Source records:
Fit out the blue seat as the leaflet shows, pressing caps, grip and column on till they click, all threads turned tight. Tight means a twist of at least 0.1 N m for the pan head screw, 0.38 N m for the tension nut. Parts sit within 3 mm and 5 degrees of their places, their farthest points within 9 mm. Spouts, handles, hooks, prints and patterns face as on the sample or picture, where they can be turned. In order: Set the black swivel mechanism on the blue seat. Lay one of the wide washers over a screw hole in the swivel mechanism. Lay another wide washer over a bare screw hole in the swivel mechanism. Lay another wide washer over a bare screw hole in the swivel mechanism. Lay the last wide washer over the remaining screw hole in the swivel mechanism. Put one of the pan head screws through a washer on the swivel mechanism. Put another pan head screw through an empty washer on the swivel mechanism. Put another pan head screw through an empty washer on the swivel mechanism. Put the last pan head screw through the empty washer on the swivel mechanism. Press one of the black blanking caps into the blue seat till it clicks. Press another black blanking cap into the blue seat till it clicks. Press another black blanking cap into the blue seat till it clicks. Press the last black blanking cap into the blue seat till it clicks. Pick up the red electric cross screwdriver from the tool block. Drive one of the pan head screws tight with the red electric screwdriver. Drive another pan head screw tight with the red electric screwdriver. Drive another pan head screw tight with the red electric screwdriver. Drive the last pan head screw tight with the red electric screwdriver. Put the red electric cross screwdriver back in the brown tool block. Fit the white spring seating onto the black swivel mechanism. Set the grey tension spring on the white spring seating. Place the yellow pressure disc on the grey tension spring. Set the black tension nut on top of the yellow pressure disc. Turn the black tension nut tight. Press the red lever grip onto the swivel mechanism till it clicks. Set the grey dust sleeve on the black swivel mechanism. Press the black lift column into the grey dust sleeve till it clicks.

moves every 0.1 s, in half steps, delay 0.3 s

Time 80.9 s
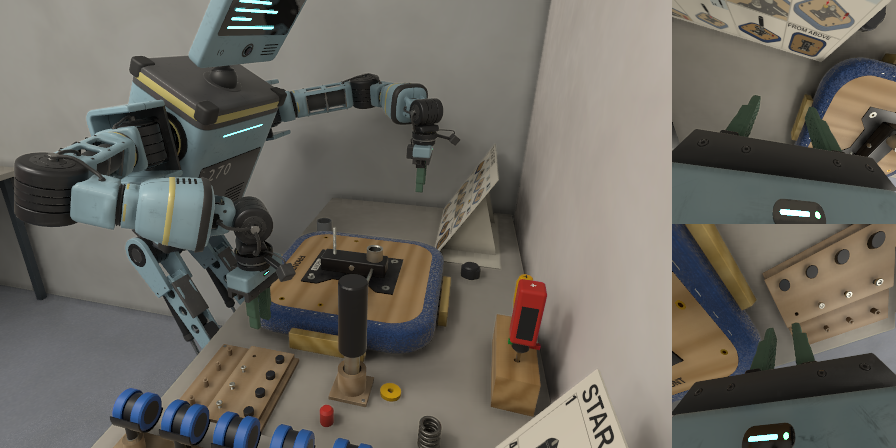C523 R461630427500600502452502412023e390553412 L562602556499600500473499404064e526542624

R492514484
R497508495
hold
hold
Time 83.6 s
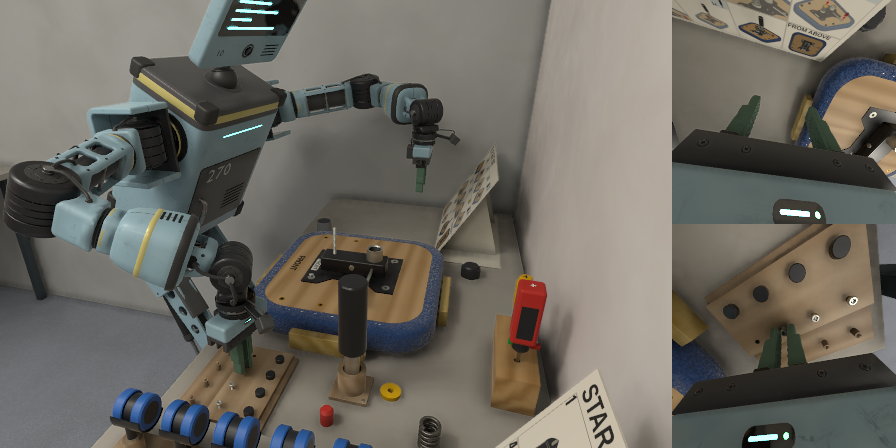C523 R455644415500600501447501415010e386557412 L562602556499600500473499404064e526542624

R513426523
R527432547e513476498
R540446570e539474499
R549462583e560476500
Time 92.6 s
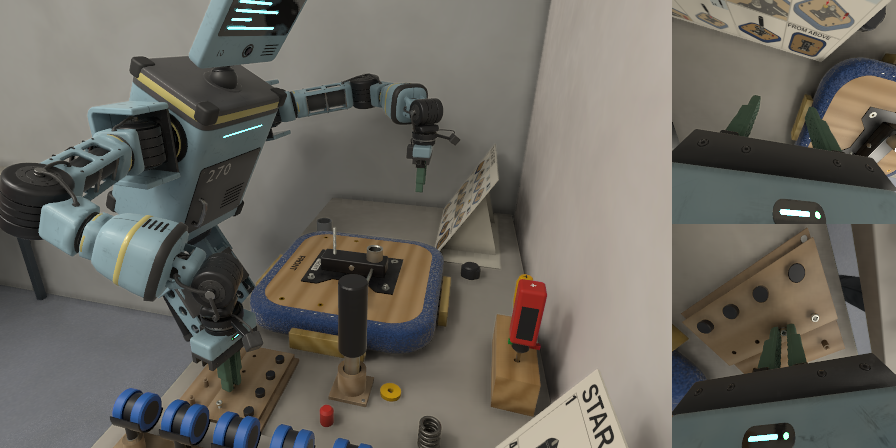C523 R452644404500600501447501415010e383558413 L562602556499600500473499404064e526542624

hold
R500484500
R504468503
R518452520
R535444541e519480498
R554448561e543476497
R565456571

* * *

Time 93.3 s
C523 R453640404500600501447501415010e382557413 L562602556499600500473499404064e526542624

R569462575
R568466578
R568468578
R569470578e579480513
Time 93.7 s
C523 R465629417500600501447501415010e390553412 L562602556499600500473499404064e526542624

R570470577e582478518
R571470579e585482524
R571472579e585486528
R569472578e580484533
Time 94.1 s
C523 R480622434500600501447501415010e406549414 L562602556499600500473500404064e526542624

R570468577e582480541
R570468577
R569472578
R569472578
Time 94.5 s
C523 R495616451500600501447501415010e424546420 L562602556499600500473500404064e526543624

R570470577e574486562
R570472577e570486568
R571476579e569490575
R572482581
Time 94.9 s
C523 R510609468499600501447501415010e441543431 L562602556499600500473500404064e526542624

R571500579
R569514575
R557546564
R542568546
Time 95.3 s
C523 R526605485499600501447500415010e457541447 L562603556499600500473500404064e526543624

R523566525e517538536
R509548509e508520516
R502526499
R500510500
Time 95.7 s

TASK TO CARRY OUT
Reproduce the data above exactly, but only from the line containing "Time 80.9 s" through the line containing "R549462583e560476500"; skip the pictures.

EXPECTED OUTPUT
Time 80.9 s
C523 R461630427500600502452502412023e390553412 L562602556499600500473499404064e526542624

R492514484
R497508495
hold
hold
Time 83.6 s
C523 R455644415500600501447501415010e386557412 L562602556499600500473499404064e526542624

R513426523
R527432547e513476498
R540446570e539474499
R549462583e560476500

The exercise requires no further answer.